Today there is excess capacity of about five million barrels per day and mostly from Saudi Arabia. According to the IEA we are losing about 4.5 mbpd to depletion each year. We are adding to that capacity about 2.5 mbpd of new production from new finds and reworks of old fields. The IEA says rising demand will equate to about 1.5 mbpd per year for the next five years. If you do the math we are going to be walking not flying very soon.

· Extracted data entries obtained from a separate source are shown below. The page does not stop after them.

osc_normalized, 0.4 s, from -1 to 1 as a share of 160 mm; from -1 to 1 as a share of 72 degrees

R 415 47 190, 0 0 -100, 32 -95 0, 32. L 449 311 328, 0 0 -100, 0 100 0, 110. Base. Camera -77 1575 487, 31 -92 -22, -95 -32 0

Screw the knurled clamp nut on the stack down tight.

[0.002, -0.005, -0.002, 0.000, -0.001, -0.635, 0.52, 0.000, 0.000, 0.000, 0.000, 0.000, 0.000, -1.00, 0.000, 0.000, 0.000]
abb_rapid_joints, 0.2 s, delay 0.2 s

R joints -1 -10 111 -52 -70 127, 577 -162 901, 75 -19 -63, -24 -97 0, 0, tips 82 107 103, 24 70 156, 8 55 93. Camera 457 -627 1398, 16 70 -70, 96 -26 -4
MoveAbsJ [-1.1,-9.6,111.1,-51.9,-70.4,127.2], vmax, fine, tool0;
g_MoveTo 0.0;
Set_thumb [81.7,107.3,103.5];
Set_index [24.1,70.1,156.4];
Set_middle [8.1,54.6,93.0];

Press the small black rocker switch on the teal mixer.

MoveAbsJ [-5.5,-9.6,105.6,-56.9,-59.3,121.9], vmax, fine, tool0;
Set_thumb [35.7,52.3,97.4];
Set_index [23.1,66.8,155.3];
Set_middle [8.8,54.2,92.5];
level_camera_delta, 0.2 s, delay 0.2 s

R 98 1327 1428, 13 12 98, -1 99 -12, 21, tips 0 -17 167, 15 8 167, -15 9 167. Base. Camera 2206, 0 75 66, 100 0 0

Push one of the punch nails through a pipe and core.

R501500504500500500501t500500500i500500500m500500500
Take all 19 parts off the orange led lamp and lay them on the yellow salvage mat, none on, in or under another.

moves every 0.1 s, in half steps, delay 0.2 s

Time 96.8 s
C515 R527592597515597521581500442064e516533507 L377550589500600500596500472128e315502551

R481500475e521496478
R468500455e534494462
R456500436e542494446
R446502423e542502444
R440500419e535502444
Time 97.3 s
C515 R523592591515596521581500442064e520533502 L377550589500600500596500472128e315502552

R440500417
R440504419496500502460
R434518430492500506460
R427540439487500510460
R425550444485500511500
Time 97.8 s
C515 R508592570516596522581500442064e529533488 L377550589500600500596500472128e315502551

I threw this table together really quick using the numbers stated by the IEA. When you take the current production and add new production and subtract depletion you get a new starting number for the next year. In reality new production is declining and depletion is rising as the fields get older. However, this snapshot is all you need to understand that there is no possible way there will be 30,000 planes by 2029. I seriously doubt there will be as many planes then as there are today. Flying will be an extreme luxury with multi hundred dollar per barrel oil.

Capacity decline table

The Boeing strategist who put together their forecast is seriously mistaken. That is like saying my rosebush grew a foot this year so 20 years from now it will be 20 feet taller. There are physical constraints to every problem. Starbucks can only put so many stores in the same block. Every person on earth will never have n iPhone and all the easy barrels of oil have been found. New production will never again exceed the depletion rate. There will never be 30,000 new planes by 2029.